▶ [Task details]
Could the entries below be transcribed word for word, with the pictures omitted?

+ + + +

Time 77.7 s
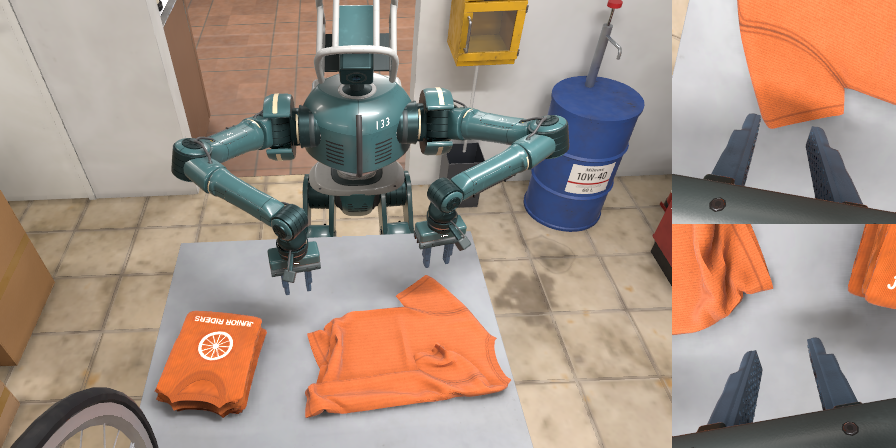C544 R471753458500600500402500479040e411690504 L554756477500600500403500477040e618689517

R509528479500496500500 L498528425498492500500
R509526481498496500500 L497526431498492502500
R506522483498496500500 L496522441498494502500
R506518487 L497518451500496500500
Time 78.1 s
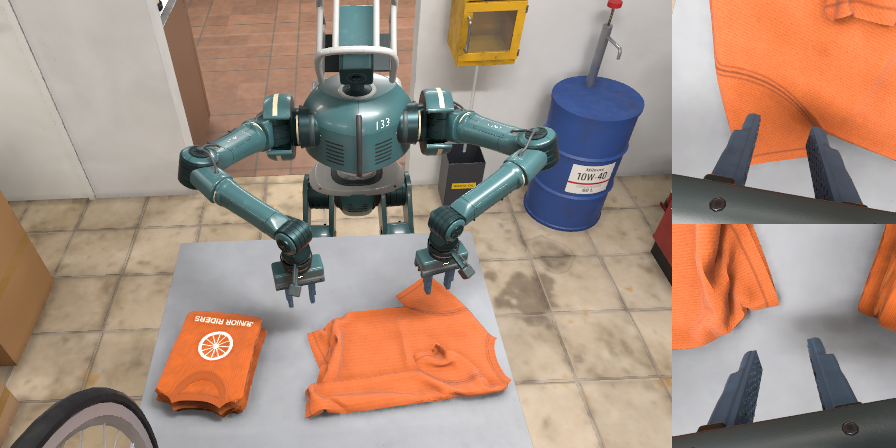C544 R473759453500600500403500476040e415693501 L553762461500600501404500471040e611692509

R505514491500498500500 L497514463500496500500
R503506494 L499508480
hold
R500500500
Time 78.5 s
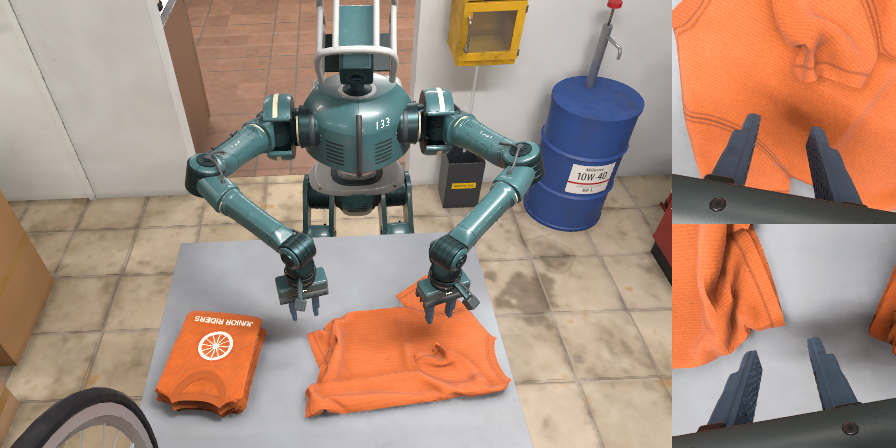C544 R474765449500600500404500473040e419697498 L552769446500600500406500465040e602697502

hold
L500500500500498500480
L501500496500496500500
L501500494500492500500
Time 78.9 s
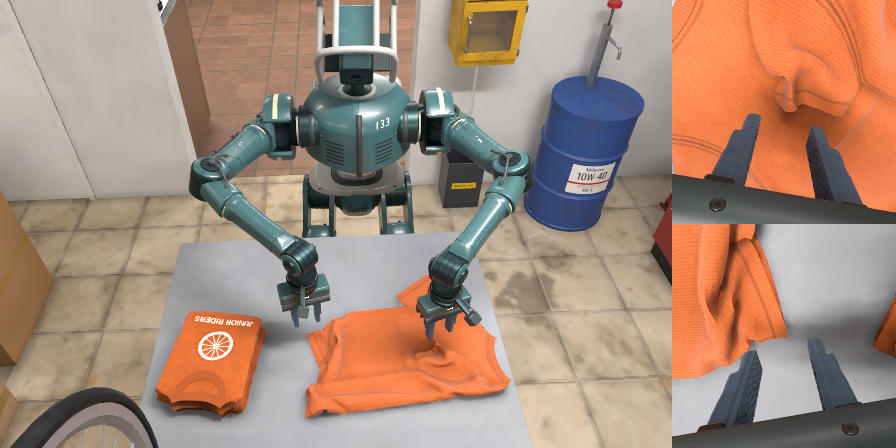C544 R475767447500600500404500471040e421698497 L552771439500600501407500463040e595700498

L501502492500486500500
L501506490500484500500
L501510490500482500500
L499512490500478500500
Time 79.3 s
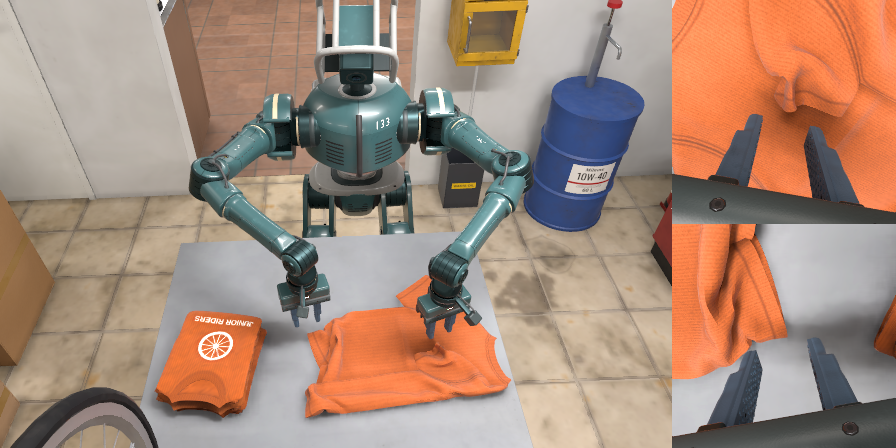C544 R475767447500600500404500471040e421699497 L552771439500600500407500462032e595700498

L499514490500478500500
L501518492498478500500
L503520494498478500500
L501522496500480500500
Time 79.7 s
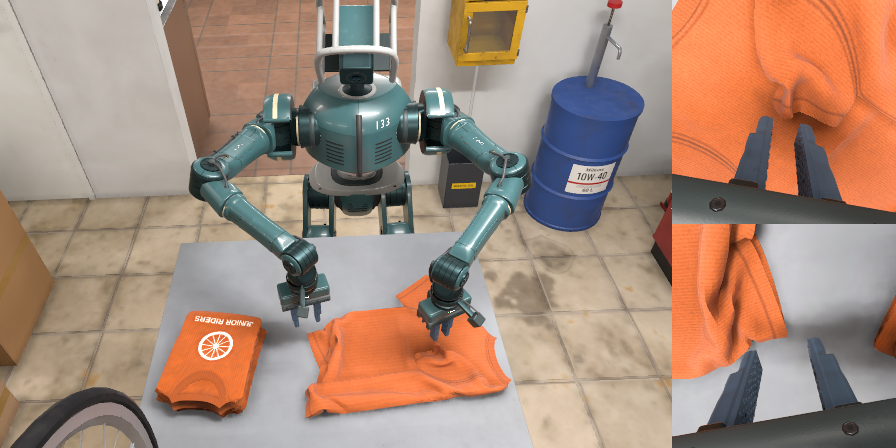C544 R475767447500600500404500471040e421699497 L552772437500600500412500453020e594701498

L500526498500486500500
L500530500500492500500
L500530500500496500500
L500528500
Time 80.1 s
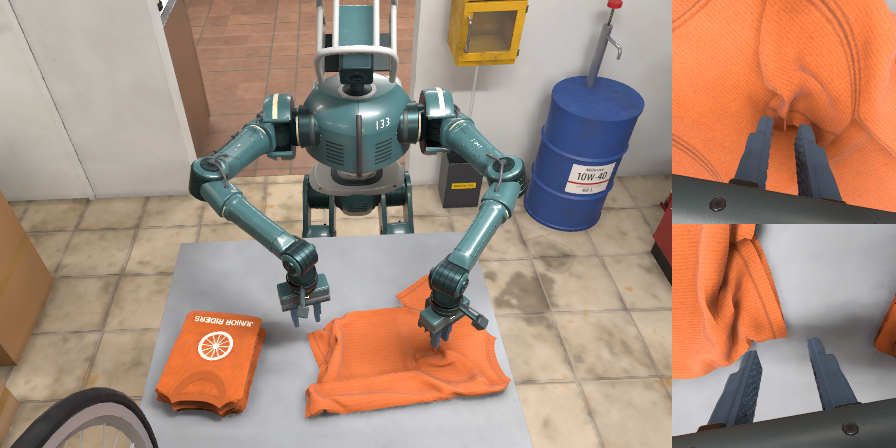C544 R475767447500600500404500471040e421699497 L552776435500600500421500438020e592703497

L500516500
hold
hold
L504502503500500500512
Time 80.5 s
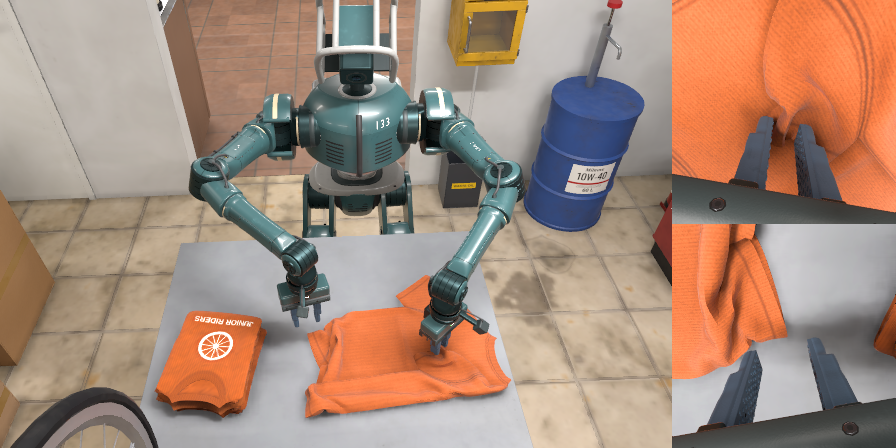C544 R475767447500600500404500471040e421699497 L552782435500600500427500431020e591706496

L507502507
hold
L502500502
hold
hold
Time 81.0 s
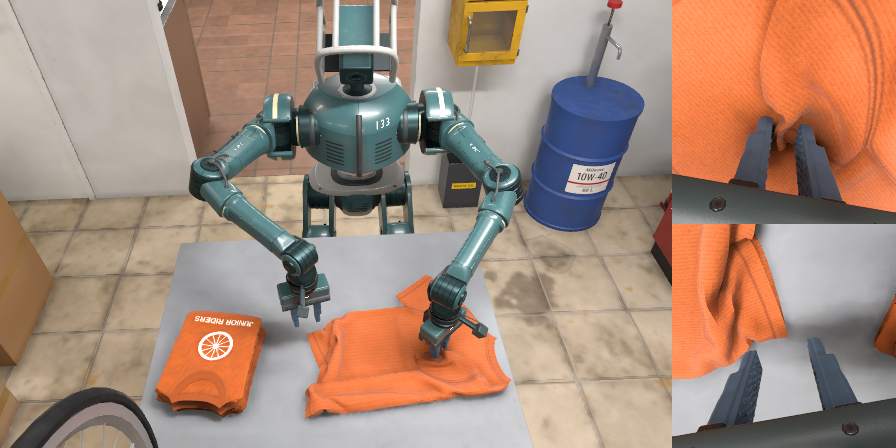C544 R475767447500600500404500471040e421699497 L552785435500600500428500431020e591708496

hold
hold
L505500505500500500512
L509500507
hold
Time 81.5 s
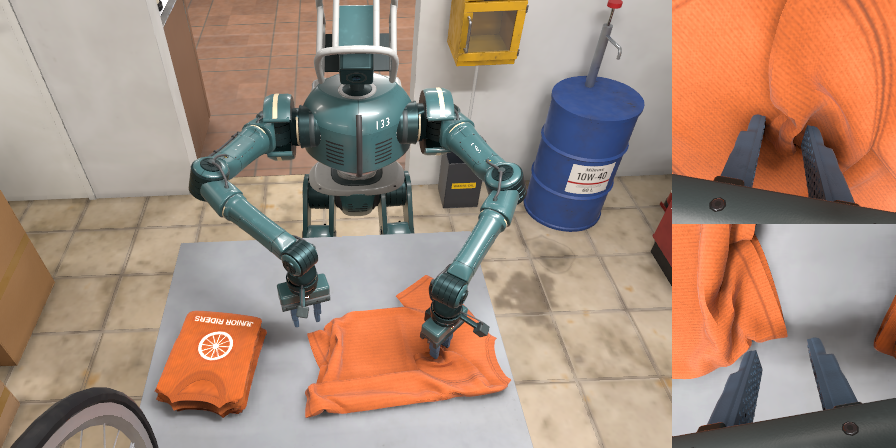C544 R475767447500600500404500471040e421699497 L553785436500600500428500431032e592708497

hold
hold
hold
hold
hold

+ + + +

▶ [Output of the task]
Time 77.7 s
C544 R471753458500600500402500479040e411690504 L554756477500600500403500477040e618689517

R509528479500496500500 L498528425498492500500
R509526481498496500500 L497526431498492502500
R506522483498496500500 L496522441498494502500
R506518487 L497518451500496500500
Time 78.1 s
C544 R473759453500600500403500476040e415693501 L553762461500600501404500471040e611692509

R505514491500498500500 L497514463500496500500
R503506494 L499508480
hold
R500500500
Time 78.5 s
C544 R474765449500600500404500473040e419697498 L552769446500600500406500465040e602697502

hold
L500500500500498500480
L501500496500496500500
L501500494500492500500
Time 78.9 s
C544 R475767447500600500404500471040e421698497 L552771439500600501407500463040e595700498

L501502492500486500500
L501506490500484500500
L501510490500482500500
L499512490500478500500
Time 79.3 s
C544 R475767447500600500404500471040e421699497 L552771439500600500407500462032e595700498

L499514490500478500500
L501518492498478500500
L503520494498478500500
L501522496500480500500
Time 79.7 s
C544 R475767447500600500404500471040e421699497 L552772437500600500412500453020e594701498

L500526498500486500500
L500530500500492500500
L500530500500496500500
L500528500
Time 80.1 s
C544 R475767447500600500404500471040e421699497 L552776435500600500421500438020e592703497

L500516500
hold
hold
L504502503500500500512
Time 80.5 s
C544 R475767447500600500404500471040e421699497 L552782435500600500427500431020e591706496

L507502507
hold
L502500502
hold
hold
Time 81.0 s
C544 R475767447500600500404500471040e421699497 L552785435500600500428500431020e591708496

hold
hold
L505500505500500500512
L509500507
hold
Time 81.5 s
C544 R475767447500600500404500471040e421699497 L553785436500600500428500431032e592708497

hold
hold
hold
hold
hold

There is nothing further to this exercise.